We had a few cooler days, then warmer ones. I’m giving my majmua a run for it. I’ve decided that the melted beeswax adds something to the scent I really like, so I got Masha to send me the recipe and I’m going to try making my own solid. I want to do a separate post on those attars and hear people’s reports — should I do that or Manoumalia on Weds., I wonder? Probably Manoumalia, I don’t want to rush the attars.
I’ve been on here working on some site cleanup. You likely wouldn’t notice it unless you went into the archives, we’ve been deleting random characters that got inserted into some posts, along with tidying up the homepage (deleting broken links etc.)
I have no idea who’s around today, which is a big travel holiday for some of us in the U.S. and not for others. Let’s have a Random Monday open thread — I’ll drop by, anything you want to talk about is fine. I personally have been experimenting in our extreme heat (upper 90s for days on end, fairly unusual here) with the Really Heady Stuff. Montale Jasmin Full I love so much in this weather — a truly ripe jasmine that I don’t wear in small enclosed spaces shared by non-perfume-lovers. Carnal Flower and VC&A Gardenia — big, big hits in this heat. I also love my sweaty scents like Amaranthigh and Worth Courtesan in the heat. Bal a Versailles is wonderful on a super-hot day. The only huge fail I’ve had in the heat was Teo Cabanel Alahine, a big scent on my skin that was an almost instant scrubber. I’m thinking the ambery aspect of it? Really, it made me gag. Weird, because I know one of you commented on how much you loved it on sultry days. So if you’re reading this and you live in a hot climate and you think we’re out of our minds: give it a whirl, you might be surprised. After all, when are you supposed to smell jasmine? On some sultry night in a tropical clime, yes? Yes. Has anyone worn … hmm, how about Angel? Angel would kill me dead under regular circumstances, it seems like even a worse idea now. OTOH I’m toying with trying out either my vintage Dior Poison tomorrow (it’s supposed to be 99) or Gucci Rush, what do you think?

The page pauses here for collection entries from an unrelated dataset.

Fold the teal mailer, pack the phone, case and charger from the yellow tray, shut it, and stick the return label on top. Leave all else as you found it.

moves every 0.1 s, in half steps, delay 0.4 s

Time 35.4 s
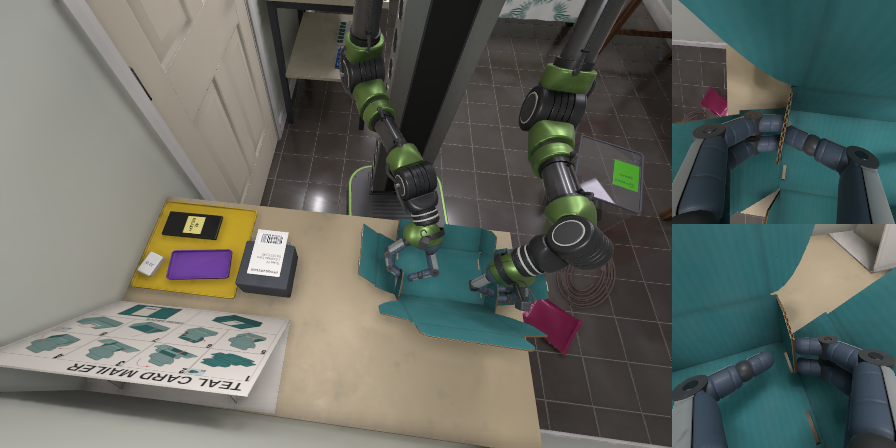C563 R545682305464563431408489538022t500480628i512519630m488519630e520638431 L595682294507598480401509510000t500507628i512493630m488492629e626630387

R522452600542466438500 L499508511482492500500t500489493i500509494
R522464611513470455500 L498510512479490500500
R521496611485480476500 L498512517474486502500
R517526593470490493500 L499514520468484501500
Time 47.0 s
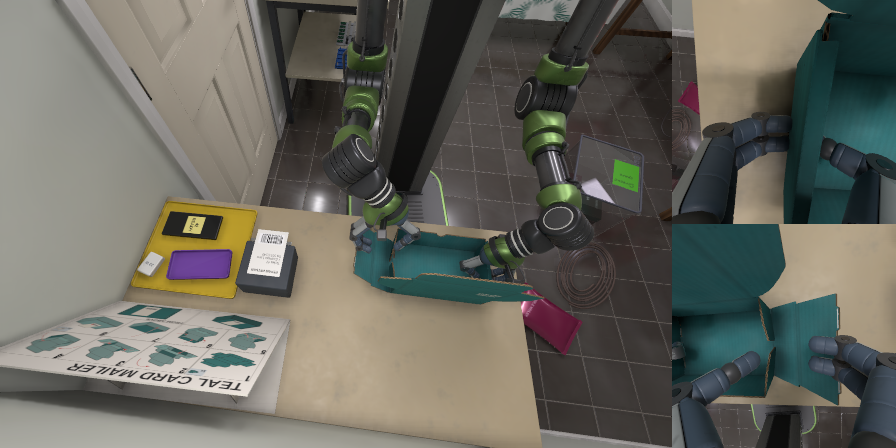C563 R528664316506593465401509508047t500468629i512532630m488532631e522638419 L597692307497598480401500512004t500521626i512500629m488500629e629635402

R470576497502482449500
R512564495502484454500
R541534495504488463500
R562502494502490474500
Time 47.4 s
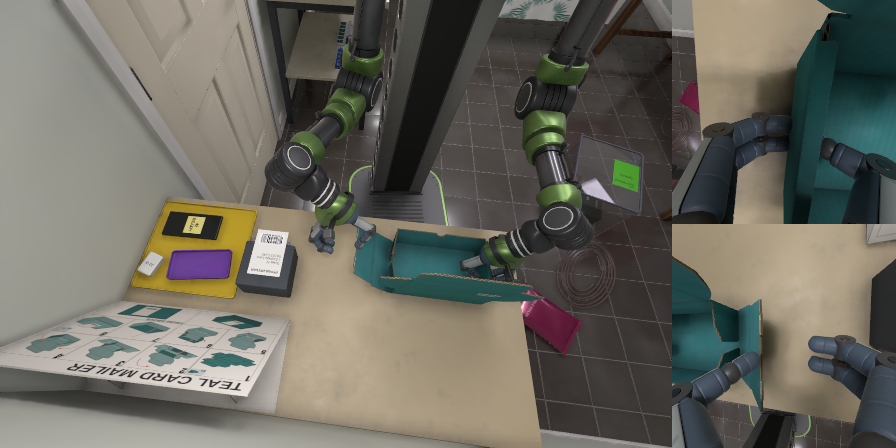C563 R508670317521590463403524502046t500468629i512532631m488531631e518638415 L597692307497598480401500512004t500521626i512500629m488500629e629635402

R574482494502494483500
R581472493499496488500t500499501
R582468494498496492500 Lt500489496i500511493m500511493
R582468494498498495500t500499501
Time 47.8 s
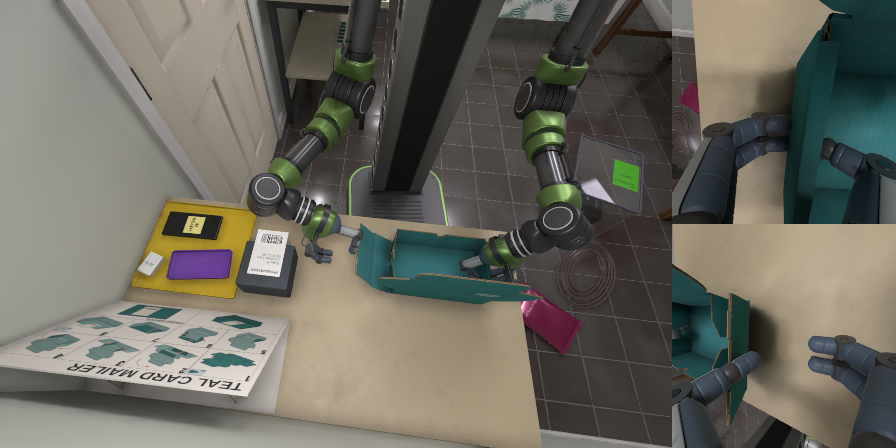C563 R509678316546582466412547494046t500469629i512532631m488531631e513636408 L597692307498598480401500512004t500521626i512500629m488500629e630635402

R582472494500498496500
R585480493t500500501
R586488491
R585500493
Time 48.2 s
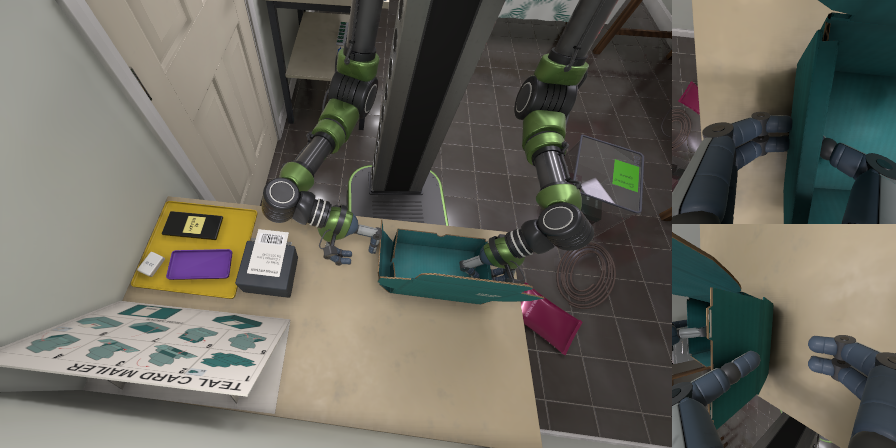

So: floor’s open. Any perfume-y stuff on your mind? Any great new purchases or wants? Anyone want to place any solid bets on whether I loved or hated Manoumalia?
image: photo I took last summer of the bees on the echinacea. I found it in my photo archives and it made me smile, so I’m using it again. Yes, if you are curious: Hecate is still petting bees, and she almost never gets stung now.